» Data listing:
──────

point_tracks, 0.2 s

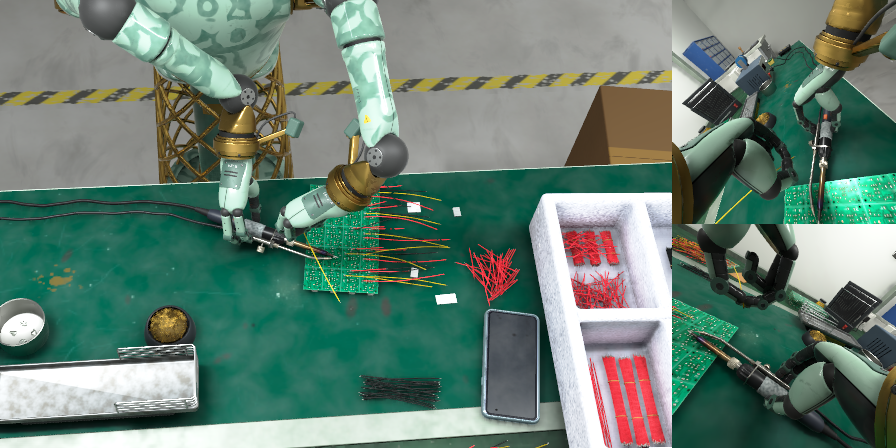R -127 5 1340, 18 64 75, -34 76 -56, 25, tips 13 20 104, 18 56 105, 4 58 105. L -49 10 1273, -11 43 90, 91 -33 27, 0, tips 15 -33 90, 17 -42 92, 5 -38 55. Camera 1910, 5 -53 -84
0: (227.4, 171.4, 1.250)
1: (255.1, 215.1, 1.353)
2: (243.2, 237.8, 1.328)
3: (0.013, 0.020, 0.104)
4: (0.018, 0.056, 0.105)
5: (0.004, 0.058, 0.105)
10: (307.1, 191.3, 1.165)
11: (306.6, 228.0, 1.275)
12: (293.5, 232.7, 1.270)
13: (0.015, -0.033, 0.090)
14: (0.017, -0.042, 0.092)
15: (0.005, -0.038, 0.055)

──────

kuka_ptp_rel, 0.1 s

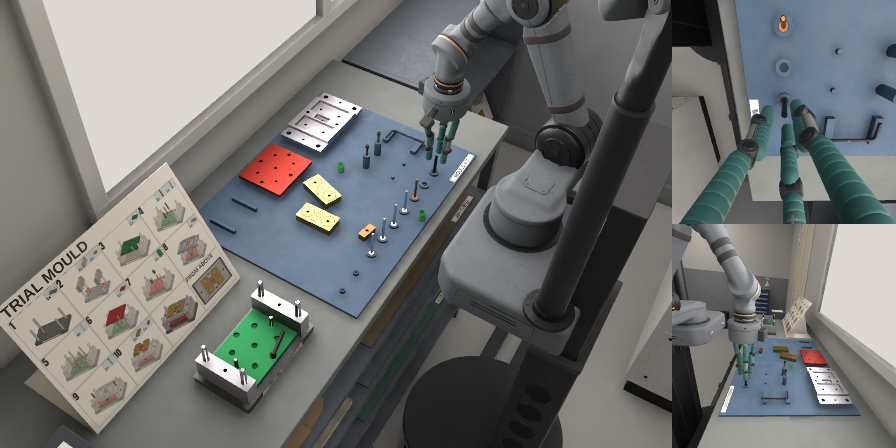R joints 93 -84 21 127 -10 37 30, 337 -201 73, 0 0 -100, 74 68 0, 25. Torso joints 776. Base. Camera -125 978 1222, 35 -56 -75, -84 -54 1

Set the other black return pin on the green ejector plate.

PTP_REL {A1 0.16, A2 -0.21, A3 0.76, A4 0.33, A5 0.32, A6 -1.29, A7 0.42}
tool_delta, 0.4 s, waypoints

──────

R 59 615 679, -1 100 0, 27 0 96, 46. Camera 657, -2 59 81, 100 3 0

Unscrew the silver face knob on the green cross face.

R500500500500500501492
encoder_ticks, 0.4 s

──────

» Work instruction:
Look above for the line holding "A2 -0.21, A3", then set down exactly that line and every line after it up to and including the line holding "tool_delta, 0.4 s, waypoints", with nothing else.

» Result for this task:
PTP_REL {A1 0.16, A2 -0.21, A3 0.76, A4 0.33, A5 0.32, A6 -1.29, A7 0.42}
tool_delta, 0.4 s, waypoints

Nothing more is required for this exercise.